In light of the volatility in energy markets, geopolitical tensions, and the urgency of climate change, Morocco is profoundly re-evaluating its energy strategy. In this new equation, liquefied natural gas (LNG) emerges as a structural choice: an economic, industrial, and geopolitical gamble aimed at strengthening the Kingdom’s energy sovereignty, securing supply, and facilitating the transition to a more sustainable mix.
In an interview with Challenge magazine, economist Driss Aïssaoui analyzes the motivations behind this direction, emphasizing that it should not be interpreted as an ecological regression, but rather as a reconfiguration of energy security levers.
Energy sovereignty is not limited to local production
According to Driss Aïssaoui, energy sovereignty is not merely about self-sufficiency in resources. It fundamentally relies on a country’s ability to control its supply routes, logistical choices, and strategic decisions.
In this context, LNG represents a tool for Morocco to reclaim control over its energy access chain by diversifying its suppliers and reducing dependence on constrained delivery channels.
A break from past dependencies
The shift toward LNG marks, according to the economist, a break from a time when Moroccan supply depended on limited routes, notably through the Iberian network. The project to establish a Floating Storage and Regasification Unit (FSRU) at Jorf Lasfar is intended to enable Morocco to access the global LNG market directly.
This infrastructure would provide the Kingdom with greater logistical and decision-making autonomy: the ability to choose its suppliers based on market conditions and strategic imperatives, without being tied to a single energy corridor.
Substantial but foundational investments
The investments being made, valued at several billion dollars, align with a logic of structuring infrastructures. Driss Aïssaoui compares them to investments in ports, highways, or renewable energy: initially heavy projects, but capable of sustainably transforming the country’s competitiveness and economic security.
The launched tenders aim to build a genuine gas backbone, linking ports, industrial zones, and power plants. The expected benefits are manifold:
- improved industrial competitiveness,
- reduced energy bills,
- job creation,
- enhanced attractiveness for investors.
A “transitional” but strategic role in energy transition
From a climatic perspective, the integration of natural gas into Morocco’s energy mix is presented as a transitional solution. Although gas remains a fossil fuel, it is seen as less polluting than coal and, crucially, more flexible, making it a stabilizing tool for the grid.
In a system where wind and solar energy are gaining momentum, Morocco needs dispatchable capacities to ensure a balance between production and consumption. Driss Aïssaoui emphasizes this point: LNG plays a supportive role, ensuring a stable electricity supply without compromising service continuity.

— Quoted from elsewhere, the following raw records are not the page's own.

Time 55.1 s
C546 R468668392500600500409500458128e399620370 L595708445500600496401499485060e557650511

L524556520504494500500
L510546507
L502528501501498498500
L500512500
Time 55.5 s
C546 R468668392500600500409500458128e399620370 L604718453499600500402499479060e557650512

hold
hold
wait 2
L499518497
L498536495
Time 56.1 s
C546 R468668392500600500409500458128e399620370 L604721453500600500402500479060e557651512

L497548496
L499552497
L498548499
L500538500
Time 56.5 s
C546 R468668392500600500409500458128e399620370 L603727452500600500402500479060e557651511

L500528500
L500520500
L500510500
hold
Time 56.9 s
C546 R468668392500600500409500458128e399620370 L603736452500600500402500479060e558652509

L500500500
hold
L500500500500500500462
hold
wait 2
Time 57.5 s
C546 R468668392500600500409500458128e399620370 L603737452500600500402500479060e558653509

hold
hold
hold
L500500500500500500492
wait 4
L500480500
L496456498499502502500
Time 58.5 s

A strategy linked to green hydrogen and the Nigeria-Morocco pipeline
In the medium to long term, this energy trajectory aligns with the Kingdom’s ambitions surrounding green hydrogen and the Nigeria-Morocco pipeline project.
For the economist, the key lies in Morocco’s ability to develop scalable infrastructures. The idea is not to build a fixed system around gas, but to create networks that can accommodate decarbonized molecules in the future.
In this vision, LNG is not an end in itself, but a preparation lever: it allows for the establishment of infrastructures, skills, and an energy architecture that may serve cleaner sources in the future.
Toward a regional energy hub role
By combining access to the global LNG market, local gas potential, and a regional vision, Morocco aspires to position itself as an energy hub linking Africa, Europe, and the Atlantic.
This strategy also aims to limit the risk of stranded assets through a gradual and integrated approach: investing today in gas as a transitional solution while maintaining an open trajectory toward low-carbon energies.